Earlier I was engaged in a religious discussion with an atheist on the YouTube comments section. He was asserting that God is no different than Thor, Zeus, or any other mythological god. Then he asked me to prove otherwise. I tried explaining to him that my personal experiences with the Holy Spirit testify to the existence of God, but he wasn’t buying it. I wished I had better arguments than the personal experience testimony. What else could I have said to convince him that our heavenly father exists? Let me know.
Apart from the fact that I don't think the adherents of Greek religion believed in the Pantheon as literal deities in the same way we believe in the God of our faith to be a literal deity, my sense of Zeus, for example, is that if he was a real god... well, this world as we know it isn't exactly the type of world he would have created. That's purely an opinion on my part but I stand by it. This real world has an orderliness to it that I don't think the figures of the Pantheon would have necessarily aimed for.
Committed atheists may or may not be reachable. Those who are reachable will probably have different requirements before they could even consider becoming agnostics, much less theists, much less Christians. That said, I find that philosophical argumentation can be helpful. As you have discovered, one's personal experience has no truck with most of the more vocal atheists.
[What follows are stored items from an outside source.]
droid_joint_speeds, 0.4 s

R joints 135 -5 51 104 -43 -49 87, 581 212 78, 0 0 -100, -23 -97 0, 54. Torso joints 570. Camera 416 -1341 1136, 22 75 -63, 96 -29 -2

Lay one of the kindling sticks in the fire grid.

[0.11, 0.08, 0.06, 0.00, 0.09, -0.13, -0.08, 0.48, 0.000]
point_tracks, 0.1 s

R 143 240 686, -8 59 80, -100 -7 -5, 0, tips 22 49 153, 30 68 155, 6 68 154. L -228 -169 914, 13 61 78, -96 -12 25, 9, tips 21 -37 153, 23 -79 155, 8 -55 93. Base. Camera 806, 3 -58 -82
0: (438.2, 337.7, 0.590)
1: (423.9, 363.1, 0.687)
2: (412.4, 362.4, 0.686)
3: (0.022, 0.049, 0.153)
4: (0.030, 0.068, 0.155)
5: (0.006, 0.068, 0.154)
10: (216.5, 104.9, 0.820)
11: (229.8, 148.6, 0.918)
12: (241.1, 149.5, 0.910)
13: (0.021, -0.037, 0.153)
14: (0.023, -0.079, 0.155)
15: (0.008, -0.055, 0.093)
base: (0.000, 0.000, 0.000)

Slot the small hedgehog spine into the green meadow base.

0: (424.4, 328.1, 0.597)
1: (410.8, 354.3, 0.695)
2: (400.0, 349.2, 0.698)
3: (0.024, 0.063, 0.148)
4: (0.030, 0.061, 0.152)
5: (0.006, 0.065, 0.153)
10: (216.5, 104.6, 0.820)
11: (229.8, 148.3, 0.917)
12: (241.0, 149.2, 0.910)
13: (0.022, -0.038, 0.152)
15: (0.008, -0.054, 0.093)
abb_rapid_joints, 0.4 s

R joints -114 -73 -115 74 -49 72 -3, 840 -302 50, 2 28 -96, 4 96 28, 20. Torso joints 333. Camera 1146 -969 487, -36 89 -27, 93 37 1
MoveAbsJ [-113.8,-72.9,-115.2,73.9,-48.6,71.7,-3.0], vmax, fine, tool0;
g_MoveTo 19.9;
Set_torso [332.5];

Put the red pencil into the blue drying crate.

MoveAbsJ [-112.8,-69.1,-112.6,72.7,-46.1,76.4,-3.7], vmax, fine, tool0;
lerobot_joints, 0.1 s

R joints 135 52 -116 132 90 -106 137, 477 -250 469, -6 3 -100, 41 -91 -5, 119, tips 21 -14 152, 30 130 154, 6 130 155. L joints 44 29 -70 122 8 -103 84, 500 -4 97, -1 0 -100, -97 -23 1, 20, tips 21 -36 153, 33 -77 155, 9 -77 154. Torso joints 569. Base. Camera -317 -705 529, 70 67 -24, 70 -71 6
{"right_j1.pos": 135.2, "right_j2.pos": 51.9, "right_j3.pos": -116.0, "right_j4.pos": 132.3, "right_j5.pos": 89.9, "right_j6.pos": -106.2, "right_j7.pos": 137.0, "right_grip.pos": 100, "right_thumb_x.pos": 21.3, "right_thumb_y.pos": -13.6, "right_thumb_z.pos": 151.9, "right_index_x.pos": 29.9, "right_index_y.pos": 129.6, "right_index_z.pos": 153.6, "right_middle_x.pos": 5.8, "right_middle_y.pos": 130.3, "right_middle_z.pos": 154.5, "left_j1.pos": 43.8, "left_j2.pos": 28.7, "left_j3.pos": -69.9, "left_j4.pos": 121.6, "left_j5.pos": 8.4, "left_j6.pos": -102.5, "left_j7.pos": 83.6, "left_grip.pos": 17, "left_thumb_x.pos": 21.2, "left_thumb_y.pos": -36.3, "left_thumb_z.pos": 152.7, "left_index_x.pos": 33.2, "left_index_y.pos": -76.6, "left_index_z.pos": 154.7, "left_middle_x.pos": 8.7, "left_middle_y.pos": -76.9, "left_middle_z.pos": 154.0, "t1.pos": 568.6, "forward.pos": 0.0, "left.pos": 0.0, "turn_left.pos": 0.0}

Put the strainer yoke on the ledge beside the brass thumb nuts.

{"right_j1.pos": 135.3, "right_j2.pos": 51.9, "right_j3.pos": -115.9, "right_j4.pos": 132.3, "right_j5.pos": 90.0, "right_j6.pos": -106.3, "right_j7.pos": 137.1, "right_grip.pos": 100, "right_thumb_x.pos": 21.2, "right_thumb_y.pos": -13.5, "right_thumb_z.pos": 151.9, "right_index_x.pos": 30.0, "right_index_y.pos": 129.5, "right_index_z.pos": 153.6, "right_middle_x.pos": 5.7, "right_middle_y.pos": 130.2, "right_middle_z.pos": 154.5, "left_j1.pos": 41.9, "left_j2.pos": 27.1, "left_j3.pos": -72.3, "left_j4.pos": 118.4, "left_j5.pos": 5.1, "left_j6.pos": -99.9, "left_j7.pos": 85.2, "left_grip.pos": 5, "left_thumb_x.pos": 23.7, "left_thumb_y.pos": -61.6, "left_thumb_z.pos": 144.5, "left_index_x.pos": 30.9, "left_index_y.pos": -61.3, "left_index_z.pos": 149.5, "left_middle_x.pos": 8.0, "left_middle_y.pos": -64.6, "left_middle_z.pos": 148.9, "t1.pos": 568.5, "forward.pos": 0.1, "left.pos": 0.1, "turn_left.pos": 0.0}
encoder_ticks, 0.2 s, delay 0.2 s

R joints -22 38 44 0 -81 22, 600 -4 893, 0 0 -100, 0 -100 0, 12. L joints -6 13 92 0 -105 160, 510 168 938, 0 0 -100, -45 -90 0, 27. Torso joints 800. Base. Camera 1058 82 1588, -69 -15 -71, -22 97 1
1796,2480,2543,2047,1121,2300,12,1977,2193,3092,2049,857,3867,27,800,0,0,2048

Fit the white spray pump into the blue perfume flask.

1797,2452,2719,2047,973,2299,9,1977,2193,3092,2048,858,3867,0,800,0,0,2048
Another challenge is that discussions based upon historical data are also a challenge because they are rife with the possibility for disagreement over technical issues (authorship, historicity, reliability, etc).
Thus, I have found that engaging atheists with philosophical issues regarding the faith might be more productive. In the case of the Greek Pantheon, you could ask your counterpart in the discussion to identify the key identifying elements of Zeus, Thor and any other figure of Greek myth he is interested in. Then you could compare and contrast those characteristics over and against God's own identity.
To be forewarned is to be forearmed: Your counterpart in the discussion probably has a point. There probably
will be legitimate areas where God's characteristics are likely to overlap with the Pantheon. But, far from being an interpretive challenge for you, I would argue that any similarity God has to the Pantheon which your atheist counterpart might mention is likely to be (A) slight and (B) evidence that mankind has certain key expectations of what god (in a vague, general sense) is supposed to be like. Ancient Greek pagans and modern Christians both come to the table with a specific set of assumptions concerning higher powers, some of which overlap with each other and all of which suggest that man is primed to believe in higher powers on a natural basis.
It is therefore logical to assume that a belief in some type of higher power is a natural condition of the human race and, further, that this higher power (however one wishes to identify it) has a range of behaviors and characteristics which even people who otherwise disagree vehemently with each other still acknowledge to be part of both of their respective belief systems.